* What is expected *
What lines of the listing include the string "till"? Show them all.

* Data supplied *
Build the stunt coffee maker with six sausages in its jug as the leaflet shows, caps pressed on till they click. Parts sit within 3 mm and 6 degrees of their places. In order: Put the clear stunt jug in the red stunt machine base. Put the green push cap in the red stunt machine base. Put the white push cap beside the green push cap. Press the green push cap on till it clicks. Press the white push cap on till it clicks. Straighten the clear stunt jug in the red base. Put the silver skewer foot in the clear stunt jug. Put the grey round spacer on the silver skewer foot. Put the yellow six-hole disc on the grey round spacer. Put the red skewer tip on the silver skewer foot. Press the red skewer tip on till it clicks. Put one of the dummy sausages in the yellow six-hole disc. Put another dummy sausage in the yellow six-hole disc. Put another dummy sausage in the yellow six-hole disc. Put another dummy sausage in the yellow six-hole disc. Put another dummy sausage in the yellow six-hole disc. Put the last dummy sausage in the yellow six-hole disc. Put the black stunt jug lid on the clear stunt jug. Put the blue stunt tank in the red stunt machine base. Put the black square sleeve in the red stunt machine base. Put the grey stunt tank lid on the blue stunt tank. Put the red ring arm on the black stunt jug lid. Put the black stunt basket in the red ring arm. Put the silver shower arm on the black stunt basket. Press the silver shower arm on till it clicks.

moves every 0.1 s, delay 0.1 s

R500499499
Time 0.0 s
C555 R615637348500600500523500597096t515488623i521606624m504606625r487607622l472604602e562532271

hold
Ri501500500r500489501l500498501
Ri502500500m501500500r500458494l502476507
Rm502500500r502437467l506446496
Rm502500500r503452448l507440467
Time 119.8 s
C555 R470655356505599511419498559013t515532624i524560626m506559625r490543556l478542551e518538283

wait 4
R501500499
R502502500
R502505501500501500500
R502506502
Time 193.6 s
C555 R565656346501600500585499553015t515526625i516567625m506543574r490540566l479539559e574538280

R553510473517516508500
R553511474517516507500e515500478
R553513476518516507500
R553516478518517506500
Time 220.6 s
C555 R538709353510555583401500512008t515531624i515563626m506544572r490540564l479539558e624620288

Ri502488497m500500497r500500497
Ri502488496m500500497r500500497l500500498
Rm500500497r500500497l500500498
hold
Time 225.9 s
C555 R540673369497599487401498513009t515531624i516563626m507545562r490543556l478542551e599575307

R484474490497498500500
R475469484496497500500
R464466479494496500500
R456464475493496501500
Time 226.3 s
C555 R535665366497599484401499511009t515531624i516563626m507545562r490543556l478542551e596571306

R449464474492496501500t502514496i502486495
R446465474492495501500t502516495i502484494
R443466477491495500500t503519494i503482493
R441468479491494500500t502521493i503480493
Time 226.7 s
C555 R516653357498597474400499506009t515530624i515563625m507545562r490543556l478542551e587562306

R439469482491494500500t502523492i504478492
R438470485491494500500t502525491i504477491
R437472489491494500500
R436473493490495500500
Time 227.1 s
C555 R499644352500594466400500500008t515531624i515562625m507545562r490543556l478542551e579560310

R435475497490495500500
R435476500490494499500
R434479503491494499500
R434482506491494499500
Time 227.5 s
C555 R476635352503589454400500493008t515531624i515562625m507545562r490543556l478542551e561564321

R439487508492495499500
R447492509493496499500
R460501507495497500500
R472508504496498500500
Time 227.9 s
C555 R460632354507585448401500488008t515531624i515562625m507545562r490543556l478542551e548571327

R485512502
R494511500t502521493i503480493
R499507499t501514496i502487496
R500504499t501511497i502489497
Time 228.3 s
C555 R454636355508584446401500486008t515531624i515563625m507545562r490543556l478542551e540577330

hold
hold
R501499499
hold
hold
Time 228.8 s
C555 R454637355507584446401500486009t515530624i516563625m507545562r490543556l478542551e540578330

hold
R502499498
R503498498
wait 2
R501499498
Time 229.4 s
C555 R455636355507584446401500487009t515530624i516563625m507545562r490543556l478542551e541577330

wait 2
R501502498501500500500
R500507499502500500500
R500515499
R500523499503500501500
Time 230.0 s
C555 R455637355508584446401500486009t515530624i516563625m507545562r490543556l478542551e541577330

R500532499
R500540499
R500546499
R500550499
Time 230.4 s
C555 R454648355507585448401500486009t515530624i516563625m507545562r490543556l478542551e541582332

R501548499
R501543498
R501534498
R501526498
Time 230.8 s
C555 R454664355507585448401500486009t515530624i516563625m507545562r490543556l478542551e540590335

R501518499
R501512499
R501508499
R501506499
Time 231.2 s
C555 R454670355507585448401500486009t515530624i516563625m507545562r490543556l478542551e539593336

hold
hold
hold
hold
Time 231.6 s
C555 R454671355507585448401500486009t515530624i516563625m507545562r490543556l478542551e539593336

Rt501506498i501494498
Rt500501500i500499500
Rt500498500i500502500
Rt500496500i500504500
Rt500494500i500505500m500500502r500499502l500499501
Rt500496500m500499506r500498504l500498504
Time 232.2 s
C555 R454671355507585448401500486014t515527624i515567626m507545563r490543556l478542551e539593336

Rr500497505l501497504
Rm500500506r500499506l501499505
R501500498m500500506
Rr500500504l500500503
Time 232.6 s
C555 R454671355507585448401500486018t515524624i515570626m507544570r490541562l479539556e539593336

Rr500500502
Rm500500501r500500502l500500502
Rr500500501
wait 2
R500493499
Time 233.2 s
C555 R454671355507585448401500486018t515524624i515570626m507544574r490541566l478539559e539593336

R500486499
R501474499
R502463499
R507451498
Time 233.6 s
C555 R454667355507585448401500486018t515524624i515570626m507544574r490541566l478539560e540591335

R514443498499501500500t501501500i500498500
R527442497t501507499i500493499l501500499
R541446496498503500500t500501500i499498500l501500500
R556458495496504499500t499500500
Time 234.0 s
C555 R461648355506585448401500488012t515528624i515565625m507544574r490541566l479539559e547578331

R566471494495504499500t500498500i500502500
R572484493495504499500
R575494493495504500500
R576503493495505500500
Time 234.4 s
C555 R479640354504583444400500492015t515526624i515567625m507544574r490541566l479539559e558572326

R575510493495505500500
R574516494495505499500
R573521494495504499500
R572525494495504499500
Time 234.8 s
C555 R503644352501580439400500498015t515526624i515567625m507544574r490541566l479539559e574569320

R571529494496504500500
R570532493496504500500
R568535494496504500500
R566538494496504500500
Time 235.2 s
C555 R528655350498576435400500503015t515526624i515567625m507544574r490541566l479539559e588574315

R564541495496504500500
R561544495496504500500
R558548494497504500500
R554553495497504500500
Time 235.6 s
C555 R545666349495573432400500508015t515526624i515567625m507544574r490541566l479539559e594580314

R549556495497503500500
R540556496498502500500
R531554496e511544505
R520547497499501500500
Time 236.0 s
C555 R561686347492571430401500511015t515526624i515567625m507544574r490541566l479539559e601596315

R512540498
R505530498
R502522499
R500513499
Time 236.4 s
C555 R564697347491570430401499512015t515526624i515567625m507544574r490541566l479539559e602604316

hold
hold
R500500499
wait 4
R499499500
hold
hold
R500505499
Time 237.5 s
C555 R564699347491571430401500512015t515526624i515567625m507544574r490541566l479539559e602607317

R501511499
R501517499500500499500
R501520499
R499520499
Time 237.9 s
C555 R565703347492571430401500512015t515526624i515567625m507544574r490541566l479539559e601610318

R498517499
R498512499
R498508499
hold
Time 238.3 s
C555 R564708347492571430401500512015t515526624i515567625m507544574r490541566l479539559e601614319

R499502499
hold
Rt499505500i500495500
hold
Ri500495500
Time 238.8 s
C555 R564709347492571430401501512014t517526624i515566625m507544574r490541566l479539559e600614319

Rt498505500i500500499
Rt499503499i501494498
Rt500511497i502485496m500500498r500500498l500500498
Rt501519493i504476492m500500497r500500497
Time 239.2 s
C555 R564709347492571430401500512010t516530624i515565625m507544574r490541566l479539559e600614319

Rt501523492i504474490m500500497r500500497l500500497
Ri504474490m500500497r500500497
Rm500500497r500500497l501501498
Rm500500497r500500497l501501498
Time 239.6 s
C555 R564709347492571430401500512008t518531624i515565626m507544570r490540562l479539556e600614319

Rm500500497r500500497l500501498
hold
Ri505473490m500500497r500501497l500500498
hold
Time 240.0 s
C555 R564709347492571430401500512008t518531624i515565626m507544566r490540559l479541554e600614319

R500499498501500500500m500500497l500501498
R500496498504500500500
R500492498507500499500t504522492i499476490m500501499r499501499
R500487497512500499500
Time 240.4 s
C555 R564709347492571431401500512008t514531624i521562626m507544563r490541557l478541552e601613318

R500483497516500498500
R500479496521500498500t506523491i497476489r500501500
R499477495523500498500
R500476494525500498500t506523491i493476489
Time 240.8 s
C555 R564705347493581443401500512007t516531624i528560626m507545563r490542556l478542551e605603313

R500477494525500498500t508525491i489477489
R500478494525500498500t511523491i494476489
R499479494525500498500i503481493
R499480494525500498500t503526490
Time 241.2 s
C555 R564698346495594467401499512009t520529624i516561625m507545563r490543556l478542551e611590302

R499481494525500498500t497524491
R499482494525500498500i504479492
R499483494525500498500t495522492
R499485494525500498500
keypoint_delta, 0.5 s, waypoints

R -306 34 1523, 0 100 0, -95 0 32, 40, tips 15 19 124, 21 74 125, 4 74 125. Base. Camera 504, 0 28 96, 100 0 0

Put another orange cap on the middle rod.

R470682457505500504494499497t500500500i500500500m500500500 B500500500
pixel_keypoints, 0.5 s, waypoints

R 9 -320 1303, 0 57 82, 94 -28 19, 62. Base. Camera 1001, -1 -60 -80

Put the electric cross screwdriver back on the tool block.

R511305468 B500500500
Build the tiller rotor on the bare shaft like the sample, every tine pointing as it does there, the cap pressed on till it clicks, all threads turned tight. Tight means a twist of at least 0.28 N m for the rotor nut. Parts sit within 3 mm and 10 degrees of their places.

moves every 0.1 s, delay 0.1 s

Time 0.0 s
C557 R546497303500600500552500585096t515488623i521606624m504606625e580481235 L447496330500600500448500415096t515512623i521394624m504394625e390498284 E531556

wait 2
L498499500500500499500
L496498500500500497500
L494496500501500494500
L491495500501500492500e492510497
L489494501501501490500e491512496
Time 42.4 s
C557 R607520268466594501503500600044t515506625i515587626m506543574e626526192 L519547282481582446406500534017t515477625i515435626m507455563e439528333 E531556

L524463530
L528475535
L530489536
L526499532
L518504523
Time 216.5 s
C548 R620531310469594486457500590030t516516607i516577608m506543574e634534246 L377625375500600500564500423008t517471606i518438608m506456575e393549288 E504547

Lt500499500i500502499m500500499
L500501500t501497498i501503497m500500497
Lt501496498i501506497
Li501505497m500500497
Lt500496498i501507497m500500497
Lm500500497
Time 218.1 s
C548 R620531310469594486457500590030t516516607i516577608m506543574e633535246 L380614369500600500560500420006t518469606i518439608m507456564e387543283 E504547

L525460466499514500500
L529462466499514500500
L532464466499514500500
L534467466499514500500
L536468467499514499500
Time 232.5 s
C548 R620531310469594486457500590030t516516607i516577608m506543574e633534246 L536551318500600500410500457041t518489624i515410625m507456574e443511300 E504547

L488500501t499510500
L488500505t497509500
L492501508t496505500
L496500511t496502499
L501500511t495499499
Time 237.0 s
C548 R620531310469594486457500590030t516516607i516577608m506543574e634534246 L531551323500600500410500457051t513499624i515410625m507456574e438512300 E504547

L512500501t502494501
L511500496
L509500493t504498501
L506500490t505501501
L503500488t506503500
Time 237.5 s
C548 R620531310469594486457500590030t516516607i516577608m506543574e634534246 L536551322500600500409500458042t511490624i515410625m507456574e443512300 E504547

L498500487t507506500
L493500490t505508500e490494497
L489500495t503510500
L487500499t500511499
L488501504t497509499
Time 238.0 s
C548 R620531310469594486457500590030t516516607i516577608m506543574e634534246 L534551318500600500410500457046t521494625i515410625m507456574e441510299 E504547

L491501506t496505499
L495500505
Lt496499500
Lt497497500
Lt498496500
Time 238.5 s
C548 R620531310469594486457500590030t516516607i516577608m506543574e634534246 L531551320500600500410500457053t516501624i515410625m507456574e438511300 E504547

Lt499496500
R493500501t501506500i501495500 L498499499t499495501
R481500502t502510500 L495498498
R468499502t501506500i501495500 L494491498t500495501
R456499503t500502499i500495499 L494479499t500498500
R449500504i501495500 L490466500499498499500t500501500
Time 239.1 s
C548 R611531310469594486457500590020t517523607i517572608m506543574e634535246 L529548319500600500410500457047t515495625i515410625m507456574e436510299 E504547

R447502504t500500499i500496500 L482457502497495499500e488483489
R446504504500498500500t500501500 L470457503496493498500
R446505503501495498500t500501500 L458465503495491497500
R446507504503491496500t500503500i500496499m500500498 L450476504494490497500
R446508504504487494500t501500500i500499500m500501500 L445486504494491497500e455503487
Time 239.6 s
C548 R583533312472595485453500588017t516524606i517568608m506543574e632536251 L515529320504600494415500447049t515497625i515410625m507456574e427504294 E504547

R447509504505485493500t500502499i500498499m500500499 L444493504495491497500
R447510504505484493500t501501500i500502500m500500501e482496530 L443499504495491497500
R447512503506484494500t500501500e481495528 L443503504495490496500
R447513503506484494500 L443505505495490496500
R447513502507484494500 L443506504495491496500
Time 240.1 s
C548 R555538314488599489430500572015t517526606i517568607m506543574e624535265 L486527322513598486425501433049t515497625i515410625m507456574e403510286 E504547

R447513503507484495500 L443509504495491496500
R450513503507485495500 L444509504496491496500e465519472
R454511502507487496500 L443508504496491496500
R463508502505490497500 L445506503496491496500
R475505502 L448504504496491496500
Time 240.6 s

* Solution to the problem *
Build the stunt coffee maker with six sausages in its jug as the leaflet shows, caps pressed on till they click. Parts sit within 3 mm and 6 degrees of their places. In order: Put the clear stunt jug in the red stunt machine base. Put the green push cap in the red stunt machine base. Put the white push cap beside the green push cap. Press the green push cap on till it clicks. Press the white push cap on till it clicks. Straighten the clear stunt jug in the red base. Put the silver skewer foot in the clear stunt jug. Put the grey round spacer on the silver skewer foot. Put the yellow six-hole disc on the grey round spacer. Put the red skewer tip on the silver skewer foot. Press the red skewer tip on till it clicks. Put one of the dummy sausages in the yellow six-hole disc. Put another dummy sausage in the yellow six-hole disc. Put another dummy sausage in the yellow six-hole disc. Put another dummy sausage in the yellow six-hole disc. Put another dummy sausage in the yellow six-hole disc. Put the last dummy sausage in the yellow six-hole disc. Put the black stunt jug lid on the clear stunt jug. Put the blue stunt tank in the red stunt machine base. Put the black square sleeve in the red stunt machine base. Put the grey stunt tank lid on the blue stunt tank. Put the red ring arm on the black stunt jug lid. Put the black stunt basket in the red ring arm. Put the silver shower arm on the black stunt basket. Press the silver shower arm on till it clicks.
Build the tiller rotor on the bare shaft like the sample, every tine pointing as it does there, the cap pressed on till it clicks, all threads turned tight. Tight means a twist of at least 0.28 N m for the rotor nut. Parts sit within 3 mm and 10 degrees of their places.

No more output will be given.